BMO bundling uninsured mortgages into bonds

Development marks a first in the Canadian financial market

BMO bundling uninsured mortgages into bonds
Bank of Montreal announced that it will be bundling uninsured mortgages into bonds, a development that might prove to be trailblazing in a market where the government now has less of a hand in supporting home loans.

Backed by $1.96 billion of prime uninsured residential mortgages, the offering is a first in Canada, where big banks have traditionally bundled government-insured mortgages into bonds.

Observers noted that this might represent the first step in the next generation of mortgage financing.

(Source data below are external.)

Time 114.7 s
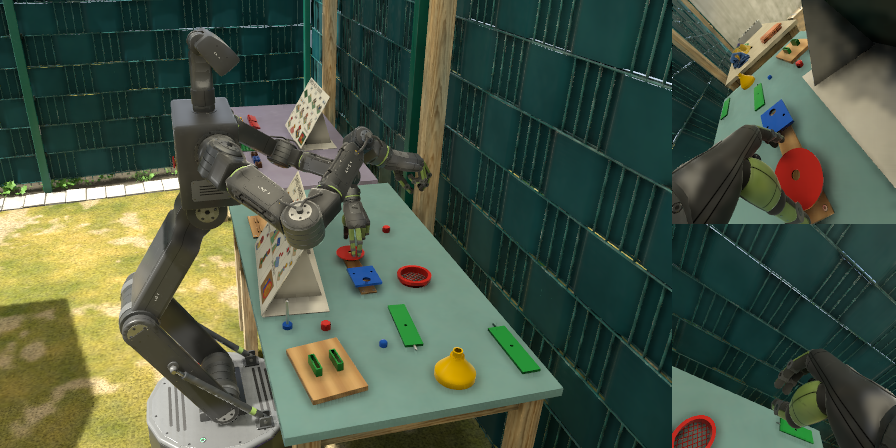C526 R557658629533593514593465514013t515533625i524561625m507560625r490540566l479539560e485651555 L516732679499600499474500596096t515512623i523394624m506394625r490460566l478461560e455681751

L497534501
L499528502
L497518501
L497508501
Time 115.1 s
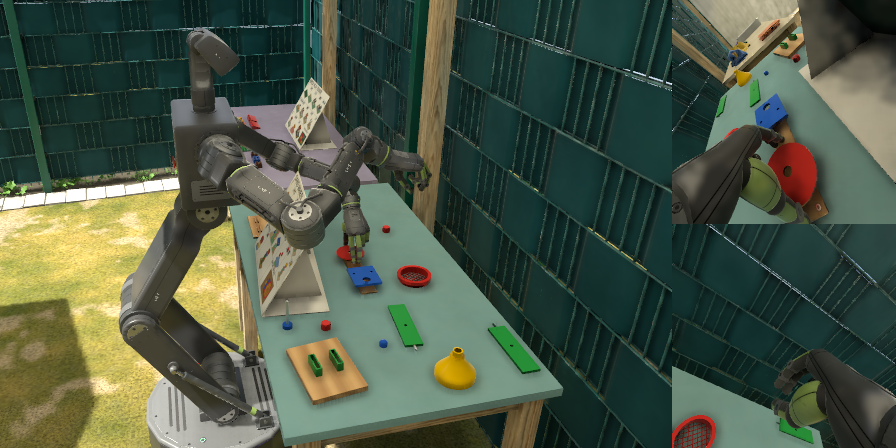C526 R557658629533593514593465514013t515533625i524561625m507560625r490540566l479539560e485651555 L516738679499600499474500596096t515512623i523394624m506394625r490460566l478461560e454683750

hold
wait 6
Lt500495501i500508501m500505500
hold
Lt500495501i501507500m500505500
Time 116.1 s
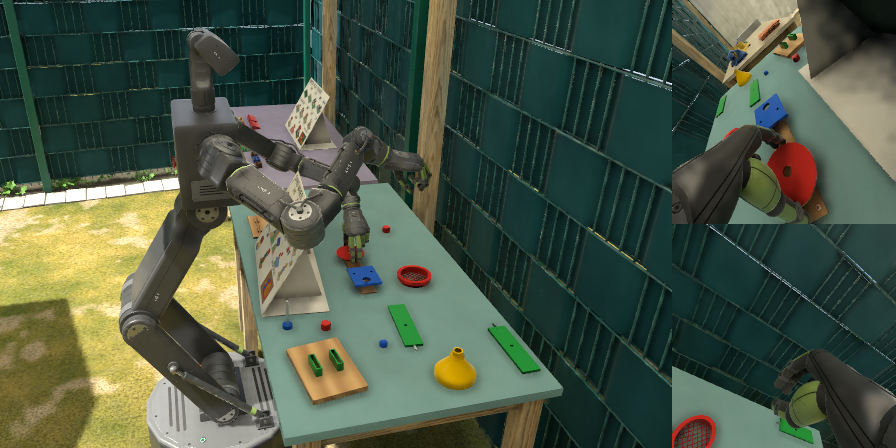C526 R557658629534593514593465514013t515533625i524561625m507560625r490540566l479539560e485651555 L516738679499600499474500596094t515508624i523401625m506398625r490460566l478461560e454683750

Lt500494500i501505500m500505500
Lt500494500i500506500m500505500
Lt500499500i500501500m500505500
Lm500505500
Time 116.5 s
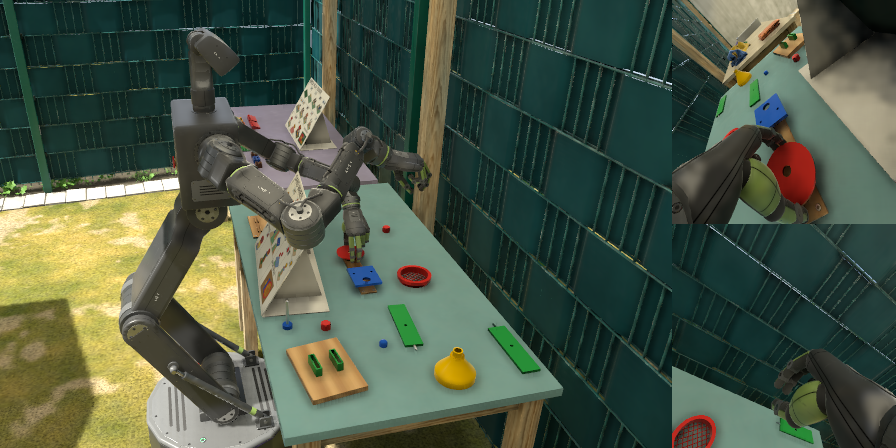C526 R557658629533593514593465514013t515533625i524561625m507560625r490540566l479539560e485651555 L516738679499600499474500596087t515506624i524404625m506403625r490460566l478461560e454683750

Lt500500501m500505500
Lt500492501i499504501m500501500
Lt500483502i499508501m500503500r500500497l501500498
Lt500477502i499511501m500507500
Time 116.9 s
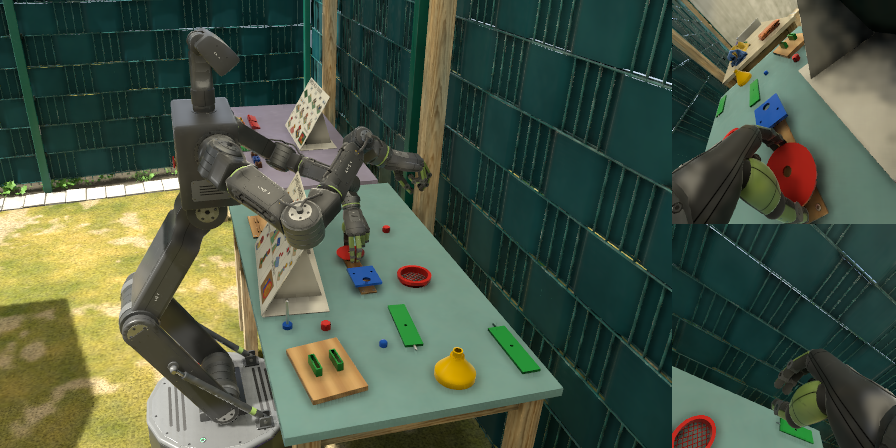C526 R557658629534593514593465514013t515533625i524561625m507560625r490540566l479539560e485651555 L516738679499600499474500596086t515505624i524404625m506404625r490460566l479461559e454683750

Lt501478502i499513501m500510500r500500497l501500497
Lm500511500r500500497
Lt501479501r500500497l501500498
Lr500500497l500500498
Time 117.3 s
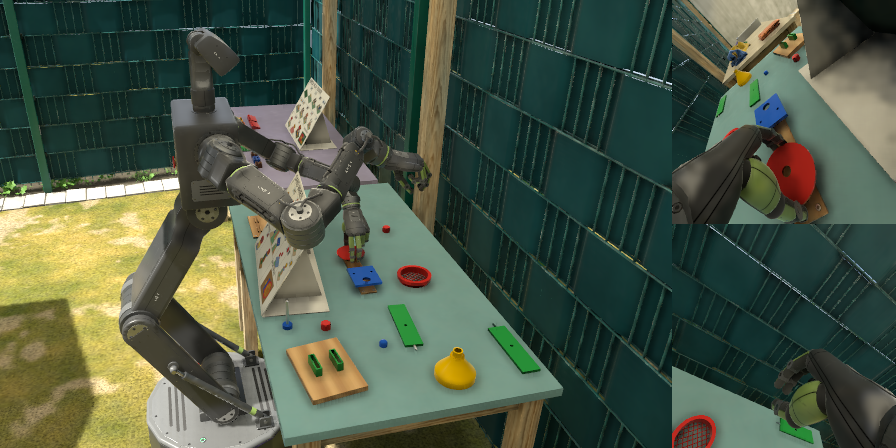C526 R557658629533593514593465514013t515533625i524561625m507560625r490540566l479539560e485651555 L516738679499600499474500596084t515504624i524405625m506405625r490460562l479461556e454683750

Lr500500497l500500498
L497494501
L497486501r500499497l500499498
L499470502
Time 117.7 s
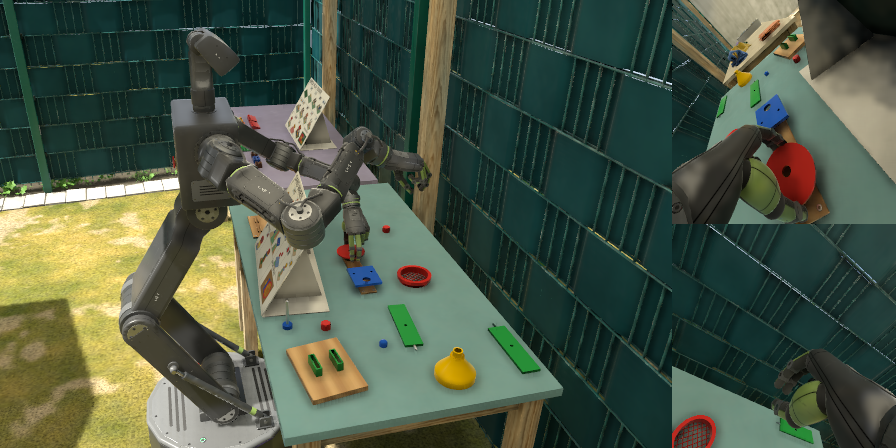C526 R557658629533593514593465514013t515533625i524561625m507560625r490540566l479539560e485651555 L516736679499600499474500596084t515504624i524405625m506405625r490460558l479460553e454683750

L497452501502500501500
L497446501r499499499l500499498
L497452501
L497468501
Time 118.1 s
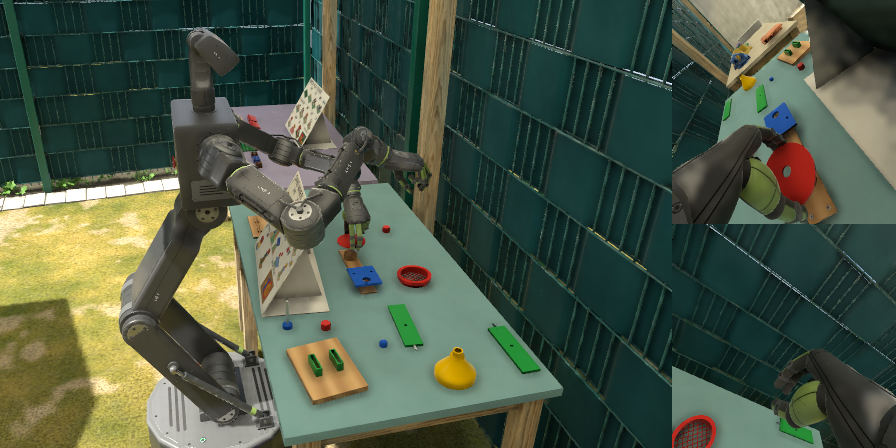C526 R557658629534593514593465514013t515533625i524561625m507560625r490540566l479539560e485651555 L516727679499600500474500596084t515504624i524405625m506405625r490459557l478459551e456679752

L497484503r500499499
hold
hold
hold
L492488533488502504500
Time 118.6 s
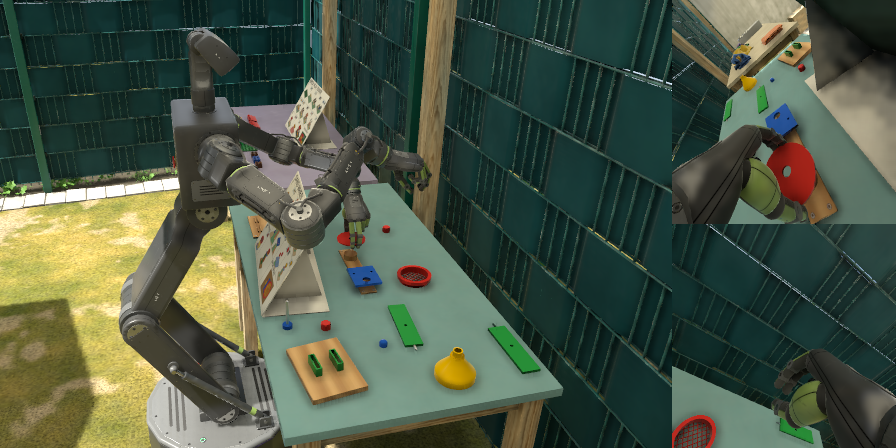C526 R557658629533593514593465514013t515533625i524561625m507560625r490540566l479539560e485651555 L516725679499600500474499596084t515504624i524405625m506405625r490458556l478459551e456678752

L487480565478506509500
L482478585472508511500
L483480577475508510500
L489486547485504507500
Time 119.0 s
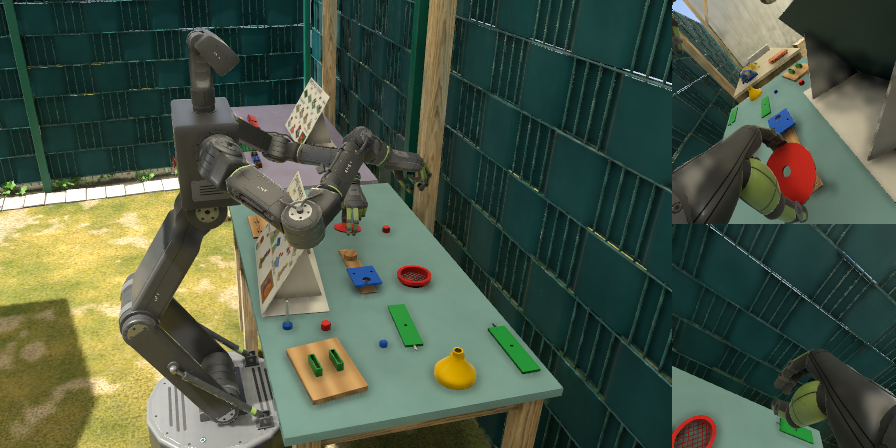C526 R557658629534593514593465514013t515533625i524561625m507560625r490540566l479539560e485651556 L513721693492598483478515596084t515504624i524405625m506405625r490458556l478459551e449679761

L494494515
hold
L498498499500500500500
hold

“Right now the banks don’t have any other way to fund it, so there’s probably some form of internal limit on this kind of mortgage financing they’ll do,” Canoe Financial LP chief investment officer Marc Goldfried told Bloomberg.

Over half of BMO’s prime uninsured mortgages are in Ontario and Quebec, according to Moody’s Investor Service. Approximately 95 per cent of the securities in the transaction will be rated Aaa, with the lowest being at B2 grade.

“This is a really unique deal in the Canadian market,” Moody’s analyst Richard Hunt stated. “Given the pent-up demand that we think is out there on the part of banks and non-banks to have a vehicle to fund their residential mortgages, to have an RMBS market, we think this could be a significant transaction.”

BMO officials said that the bank will offer to renew mortgage loans at the end of their terms if their borrowers are not in default, and if they satisfy the bank’s underwriting criteria at the time, thus addressing part of the risk of borrowers not being able to refinance.

Prior to BMO’s announcement, Canadian banks have used covered bond programs and asset-backed commercial paper programs to securitize mortgages that do not carry government insurance, but have yet to issue term residential mortgage-backed securities unless they were through a government-sponsored program.